Un hombre me explicaba hace poco que él también se había golpeado un ojo, perdiendo la visión de este, pero no fue consciente de ello hasta más tarde. Como veía por el otro ojo, no se dio cuenta del problema hasta que se hizo un chequeo y le dijeron que había perdido completamente la vista de uno de sus ojos.

Cuando se enteró, vino a verme enseguida:

–No le hice yuki al ojo cuando me golpeé. En su caso, ¿ha perdido la vista?

–No –contesté–. Mi vista ha ido mejorando. Lo realmente extraño es que a raíz del golpe también he notado cambios en el oído. Es como si el golpe hubiese tenido el mismo efecto que un baño frío, ha estimulado zonas perezosas y el oído ha cambiado.

El hombre se acercó el reloj a ambos oídos y exclamó:

–¡Es cierto! ¡También he perdido un oído! ¡No me había dado cuenta! No sé si habrá sido por culpa del golpe, pero no oigo por un lado.

–Creo que es porque los ojos y los oídos están conectados.

–Debe ser eso –repuso meneando la cabeza–. Ahora que lo menciona… Recuerdo que una vez nos dijo que cuando los ojos están cansados se debe pellizcar o estirar la parte externa de las orejas.”

Haruchika Noguchi

El volumen del sonido y las variaciones de la sensibilidad

“Un hombre que no había oído la explosión de una bomba cuando cayó al lado de su casa, por estar enfrascado en alguna observación con el microscopio, se quejaba, sin embargo, de que le hubiera molestado toda la noche el zumbido de un mosquito que rondaba su mosquitera. No se trata, por tanto, del volumen del sonido, sino de las variaciones de la sensibilidad y la mayor o menor concentración de la atención sobre las vibraciones transmitidas por el aire. (…) Los estímulos externos inducen reacciones en el cuerpo que varían en correlación con el estado de la sensibilidad interna. Un mayor o menor impacto externo no coincide forzosamente con una reacción de igual intensidad”.

Haruchika Noguchi

How you live changes your brain (the perfect pitch)

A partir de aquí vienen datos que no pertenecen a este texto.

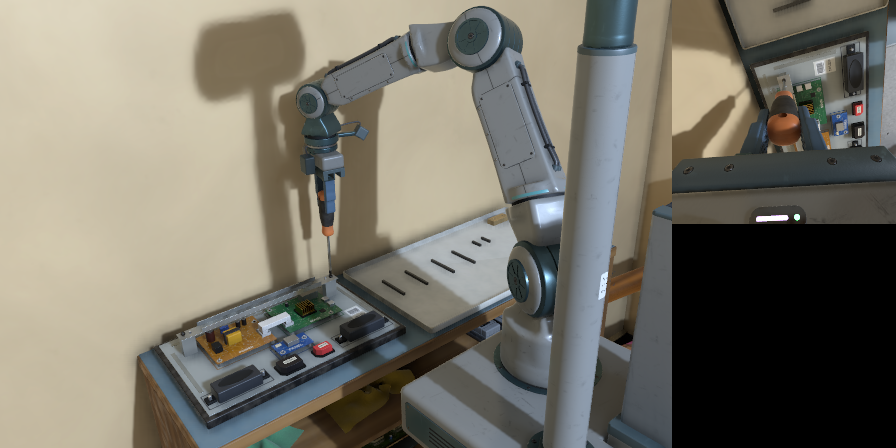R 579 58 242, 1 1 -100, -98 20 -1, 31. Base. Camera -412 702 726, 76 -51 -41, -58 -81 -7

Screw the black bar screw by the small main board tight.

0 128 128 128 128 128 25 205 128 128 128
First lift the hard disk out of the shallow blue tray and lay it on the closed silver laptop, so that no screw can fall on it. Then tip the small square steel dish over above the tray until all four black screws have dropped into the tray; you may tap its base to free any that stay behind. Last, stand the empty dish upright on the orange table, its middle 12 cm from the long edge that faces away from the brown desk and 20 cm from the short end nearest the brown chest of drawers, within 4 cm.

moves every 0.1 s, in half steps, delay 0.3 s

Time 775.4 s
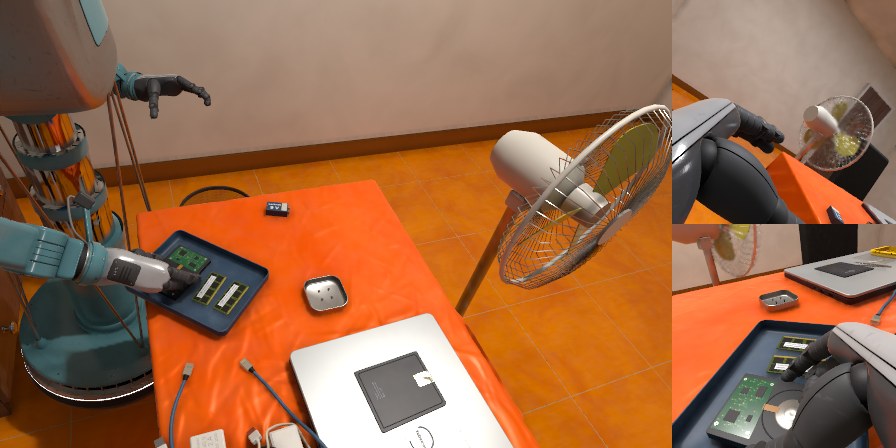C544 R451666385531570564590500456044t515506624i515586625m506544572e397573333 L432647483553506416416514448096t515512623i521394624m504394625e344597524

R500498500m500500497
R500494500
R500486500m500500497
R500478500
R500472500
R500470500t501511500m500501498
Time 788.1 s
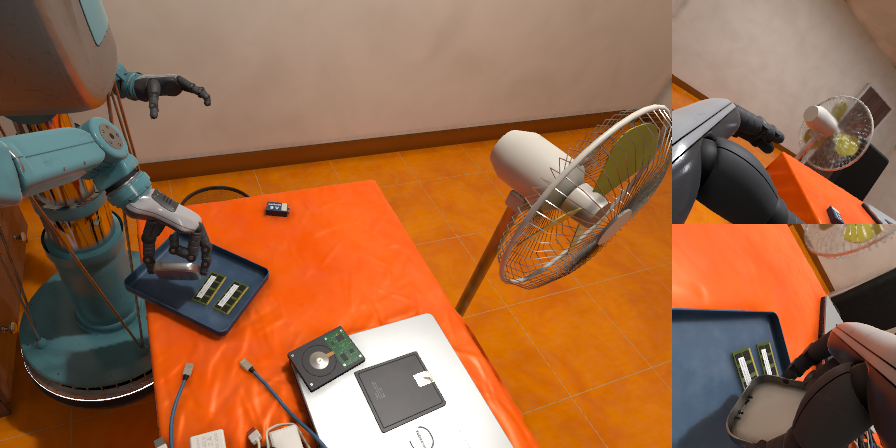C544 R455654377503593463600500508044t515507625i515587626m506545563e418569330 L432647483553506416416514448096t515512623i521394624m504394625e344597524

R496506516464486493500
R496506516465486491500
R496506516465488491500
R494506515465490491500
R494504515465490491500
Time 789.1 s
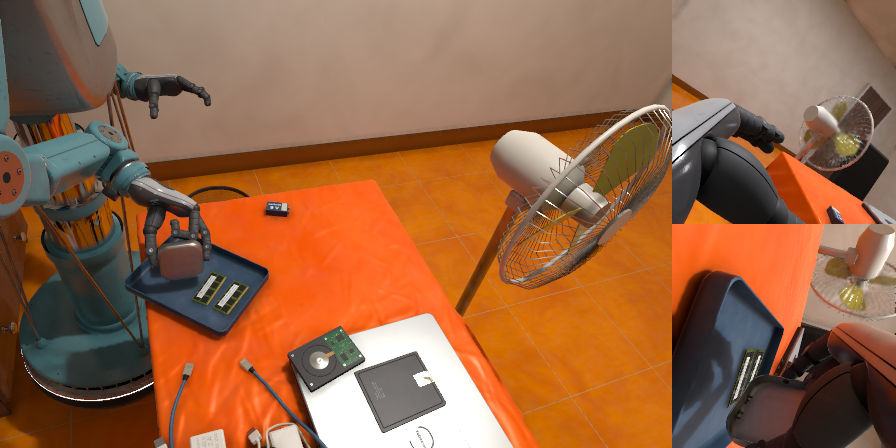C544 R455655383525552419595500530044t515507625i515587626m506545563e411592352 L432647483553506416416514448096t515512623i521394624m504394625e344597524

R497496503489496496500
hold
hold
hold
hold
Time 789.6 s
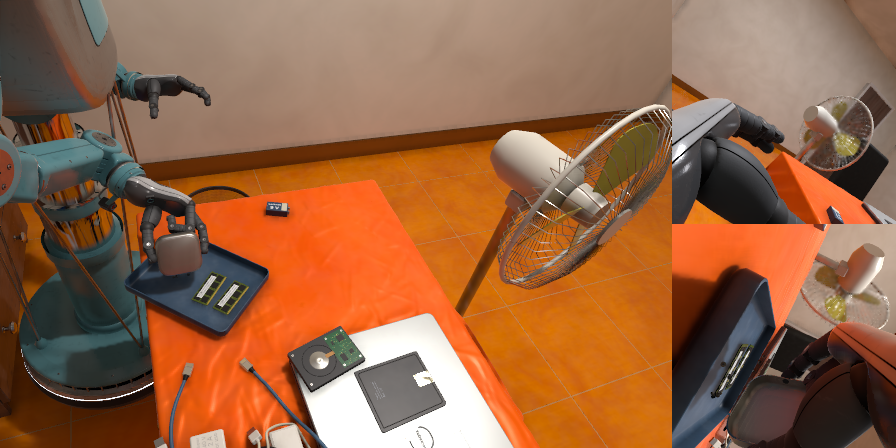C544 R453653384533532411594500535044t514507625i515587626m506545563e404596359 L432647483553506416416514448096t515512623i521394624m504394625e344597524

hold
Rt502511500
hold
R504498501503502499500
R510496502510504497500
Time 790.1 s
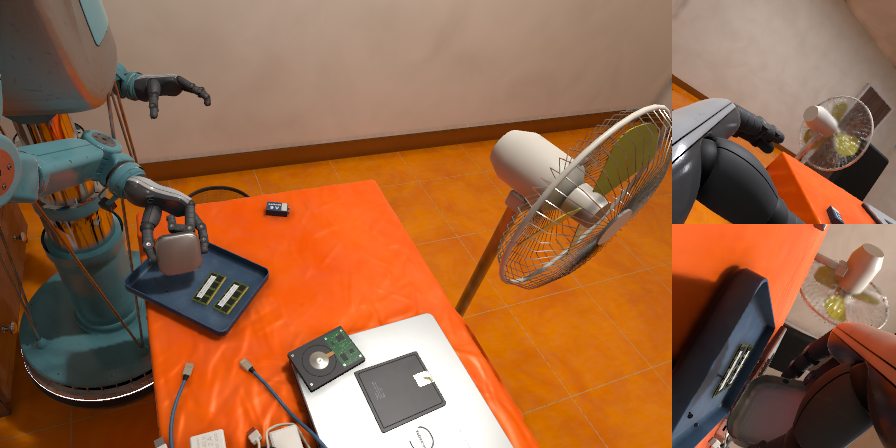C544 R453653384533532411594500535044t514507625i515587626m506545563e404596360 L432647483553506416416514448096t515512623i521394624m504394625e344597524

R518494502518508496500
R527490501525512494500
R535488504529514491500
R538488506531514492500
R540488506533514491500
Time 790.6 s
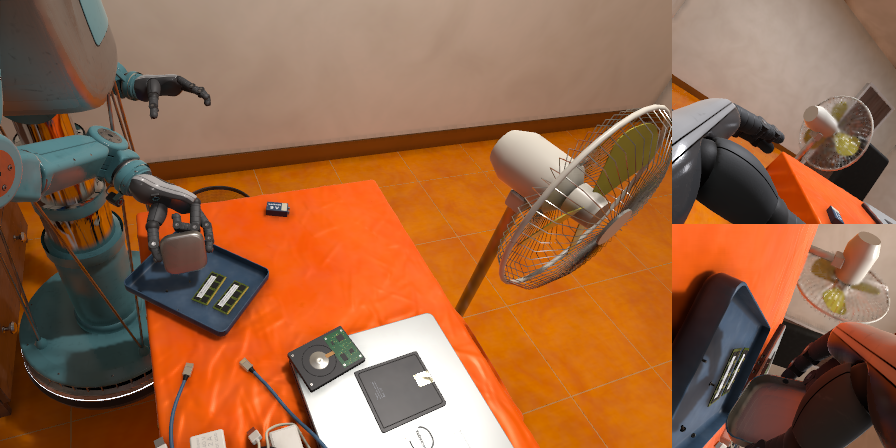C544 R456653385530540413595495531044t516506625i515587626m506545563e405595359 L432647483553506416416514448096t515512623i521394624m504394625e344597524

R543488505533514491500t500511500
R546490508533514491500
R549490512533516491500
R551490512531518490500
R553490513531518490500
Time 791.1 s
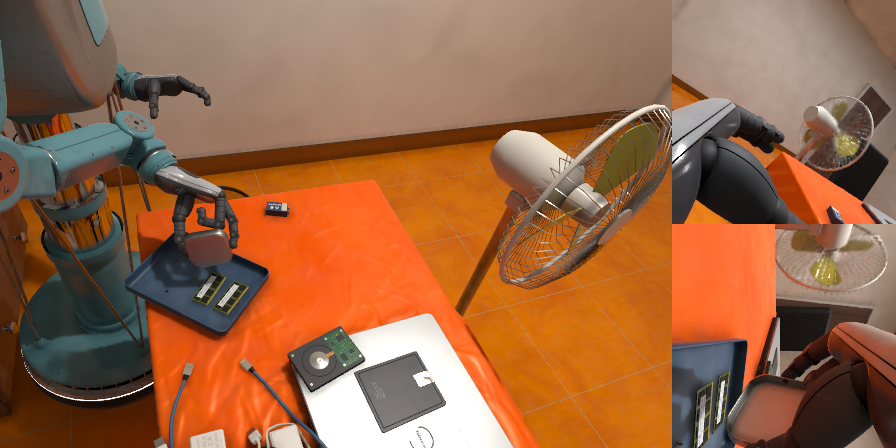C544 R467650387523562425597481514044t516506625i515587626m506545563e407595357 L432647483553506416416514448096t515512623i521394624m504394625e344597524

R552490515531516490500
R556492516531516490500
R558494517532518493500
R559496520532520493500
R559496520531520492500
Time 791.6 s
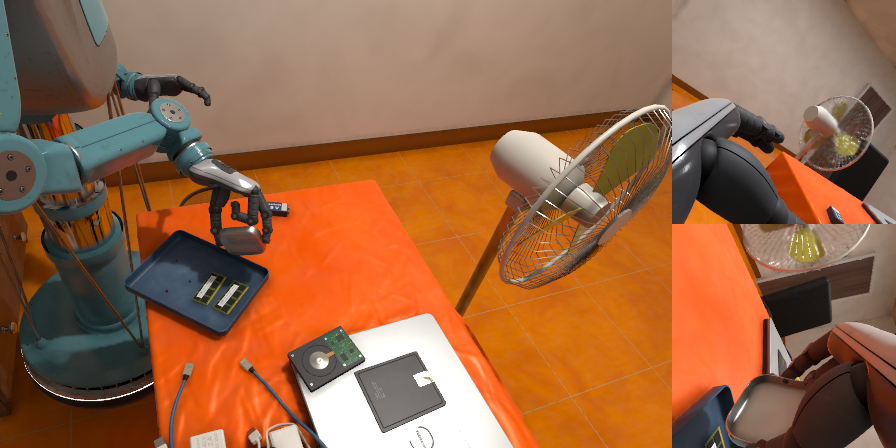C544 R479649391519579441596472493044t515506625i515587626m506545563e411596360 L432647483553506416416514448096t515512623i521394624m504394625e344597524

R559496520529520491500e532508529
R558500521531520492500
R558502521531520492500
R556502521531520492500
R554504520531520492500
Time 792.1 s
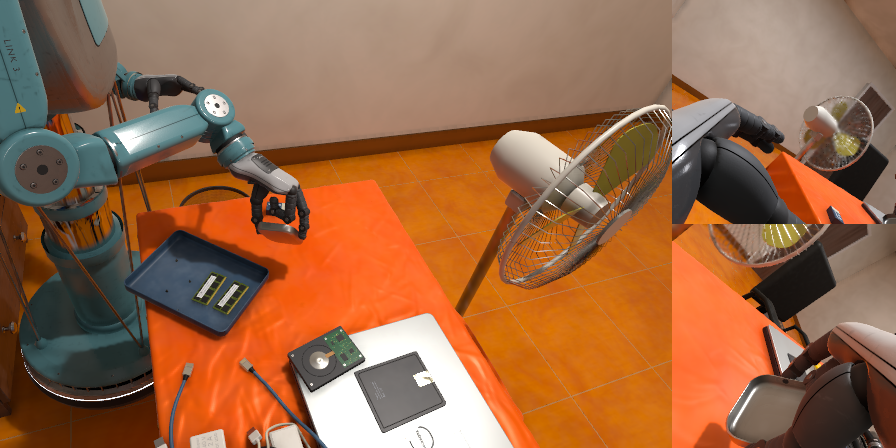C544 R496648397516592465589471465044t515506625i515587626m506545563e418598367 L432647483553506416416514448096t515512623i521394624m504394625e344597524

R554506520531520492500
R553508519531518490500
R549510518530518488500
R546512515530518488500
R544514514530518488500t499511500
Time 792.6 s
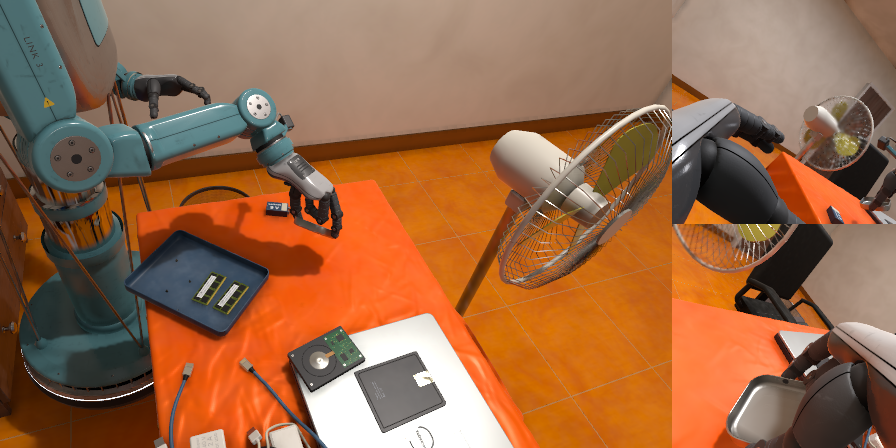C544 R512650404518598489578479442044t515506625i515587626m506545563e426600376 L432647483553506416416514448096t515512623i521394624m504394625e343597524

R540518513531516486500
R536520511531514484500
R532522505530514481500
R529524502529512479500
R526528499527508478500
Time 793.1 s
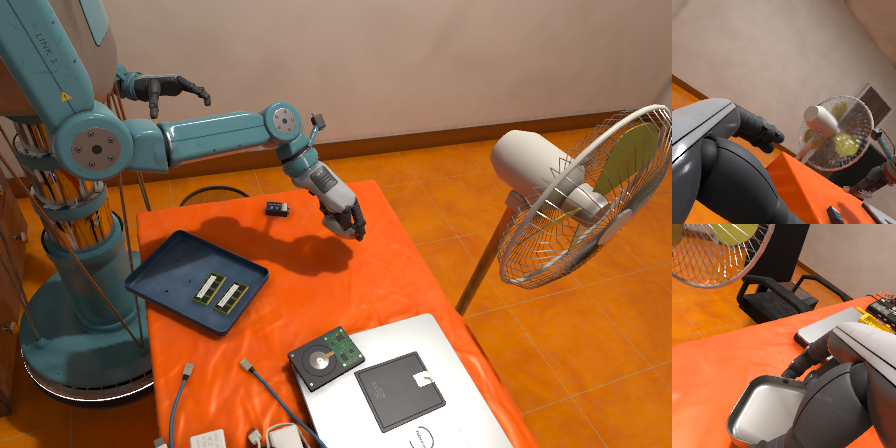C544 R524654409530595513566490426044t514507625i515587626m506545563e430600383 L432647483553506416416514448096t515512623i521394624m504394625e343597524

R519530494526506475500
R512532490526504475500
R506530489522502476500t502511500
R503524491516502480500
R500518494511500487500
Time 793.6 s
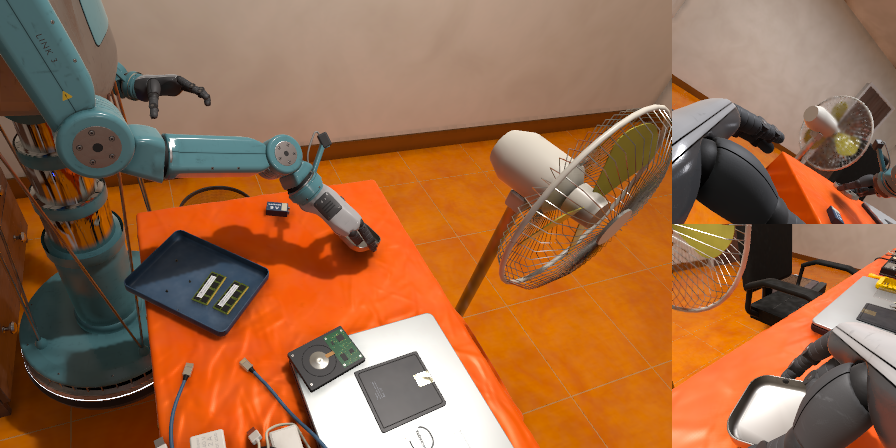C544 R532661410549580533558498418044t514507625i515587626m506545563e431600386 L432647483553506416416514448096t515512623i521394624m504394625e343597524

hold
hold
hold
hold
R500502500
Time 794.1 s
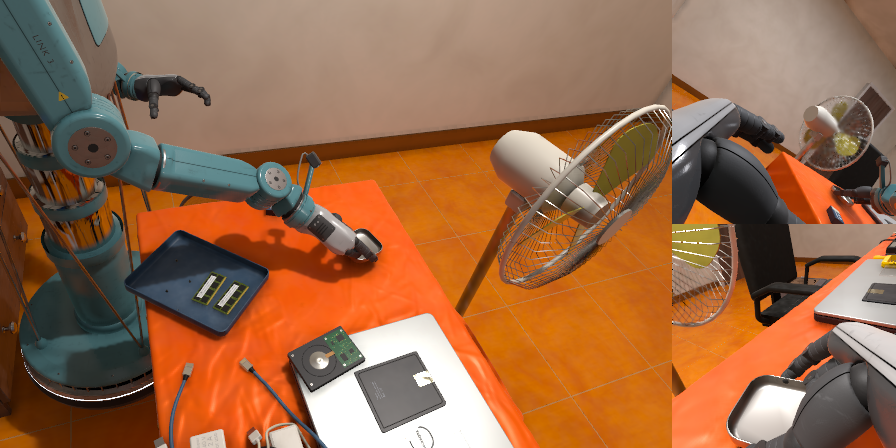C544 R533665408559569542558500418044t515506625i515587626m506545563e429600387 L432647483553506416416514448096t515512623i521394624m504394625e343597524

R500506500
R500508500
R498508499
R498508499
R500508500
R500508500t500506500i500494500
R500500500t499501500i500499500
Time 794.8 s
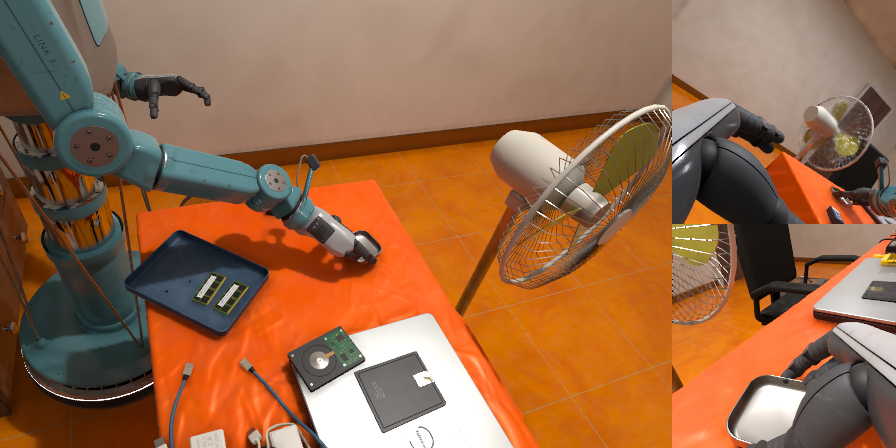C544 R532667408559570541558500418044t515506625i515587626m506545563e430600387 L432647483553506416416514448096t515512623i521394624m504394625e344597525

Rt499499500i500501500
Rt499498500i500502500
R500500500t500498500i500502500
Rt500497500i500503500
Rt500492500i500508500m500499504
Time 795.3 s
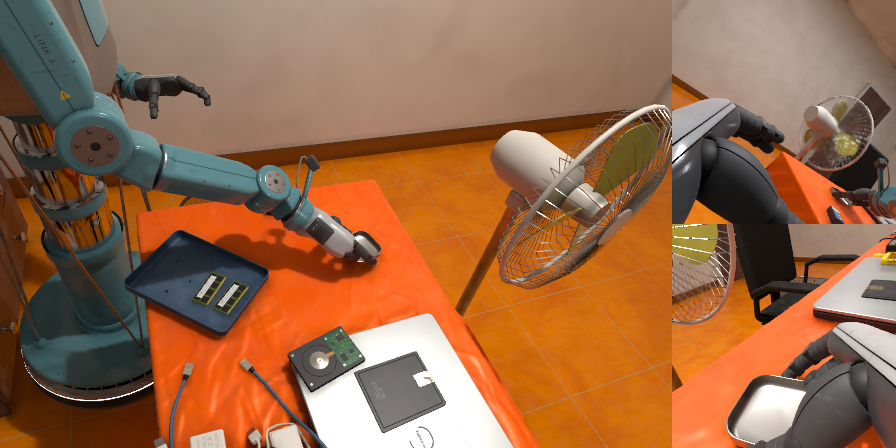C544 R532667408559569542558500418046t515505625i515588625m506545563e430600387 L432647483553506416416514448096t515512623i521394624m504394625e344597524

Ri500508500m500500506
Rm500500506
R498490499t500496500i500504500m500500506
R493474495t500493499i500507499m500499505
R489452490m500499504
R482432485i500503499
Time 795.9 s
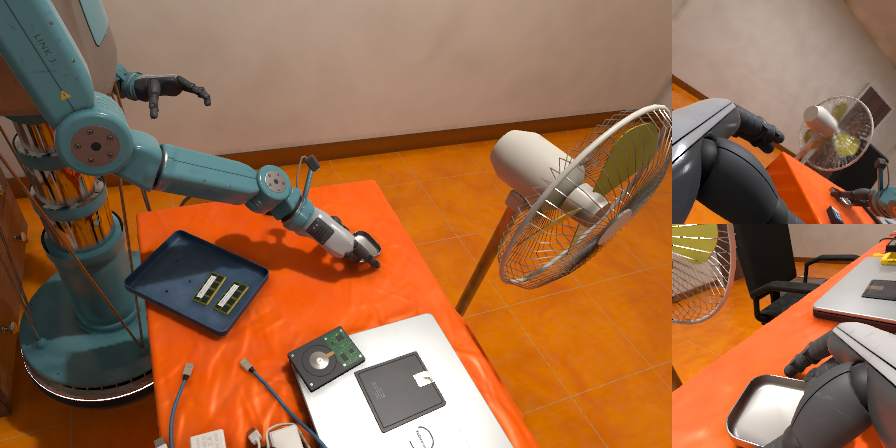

“I was fascinated by a story in a newspaper a few years ago about the search for perfect pitch. A group of scientists decided that they were going to find out why certain people have perfect pitch. You know certain people hear a note precisely and are able to replicate it at exactly the right pitch. Some people have relevant pitch; perfect pitch is rare even among musicians. The scientists discovered – I don’t know how – that among people with perfect pitch the brain was different. Certain lobes of the brain had undergone some change or deformation that was always present with those who had perfect pitch. This was interesting enough in itself. But then they discovered something even more fascinating. If you took a bunch of kids and taught them to play the violin at the age of 4 or 5 after a couple of years some of them developed perfect pitch, and in all of those cases their brain structure had changed. Well what could that mean for the rest of us? We tend to believe that the mind affects the body and the body affects the mind, although we do not generally believe that everything we do affects the brain. I am convinced that if someone was to yell at me from across the street my brain could be affected and my life might changed. That is why your mother always said, ‘Don’t hang out with those bad kids.’ Mama was right. Thought changes our life and our behaviour.”